Life Is All You Get Review

Life Is All You Get
After he loses his job, his father, and his girlfriend, Jan's life is a shambles. Then suddenly he meets freakish street musician Vera, and a bittersweet romance unfolds...

by Julie Stevens |
Published on
Release Date:

17 Jul 1998

Running Time:

115 minutes



Original Title:

Life Is All You Get

Having cast an envious eye Blighty-wards and spotted a film industry booming on the back of its kitchen sink comedies, it's perhaps no surprise that Wolfgang Becker's German export flagrantly tries to imitate the formula in the pursuit of international success.
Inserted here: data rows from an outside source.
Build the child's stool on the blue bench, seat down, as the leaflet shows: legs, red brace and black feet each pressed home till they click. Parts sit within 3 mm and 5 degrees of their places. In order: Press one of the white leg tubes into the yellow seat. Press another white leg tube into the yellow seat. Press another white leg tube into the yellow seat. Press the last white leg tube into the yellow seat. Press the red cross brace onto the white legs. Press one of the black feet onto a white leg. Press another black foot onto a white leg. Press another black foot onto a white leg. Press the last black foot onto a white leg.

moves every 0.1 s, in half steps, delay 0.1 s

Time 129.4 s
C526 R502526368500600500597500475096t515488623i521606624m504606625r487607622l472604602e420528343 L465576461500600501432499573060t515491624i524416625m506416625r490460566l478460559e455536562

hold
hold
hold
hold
But since the words "German" and "comedy" have never enjoyed much of an association in the eyes of the world, it's little wonder that Becker's offering - a tale of lowly Berliners struggling to come to terms with the twists, turns and savagery of modern life in their reunified crossroads city - is less in the style of The Full Monty and more a comprehensive hijack of the territory inhabited by Ken Loach and Mike Leigh. But without the laughs.

Around the very British style, hangs a series of anecdotal episodes involving dreamy, out-of-work butcher Jan Nebel (Vogel). Down on his luck, Jan quite literally runs into Vera (Paul), the love of his life, in the midst of a Berlin riot. During the course of the pair's up-and-down affair, Jan - who may or may not be HIV positive following a brief liaison with an abattoir worker - is befriended by ageing teddy boy Buddy (Loach regular Tomlinson, here dubbed into German) and has to cope with the faintly comical death of his father, along with the ongoing integration of his immediate family ties.

It's hardly knockabout material and for the most part Becker's pacy feature errs on the side of kitchenette drama with just a few sight gags thrown in for good measure.

Featuring topnotch work from a lively cast - and that includes Tomlinson, who transcends the language barrier to shine brightly - there's still a lot to be said for a quietly impressive little urban drama, which proves if German cinema is looking to rediscover its place in the world, then Life Is All You Get isn't a bad starting point.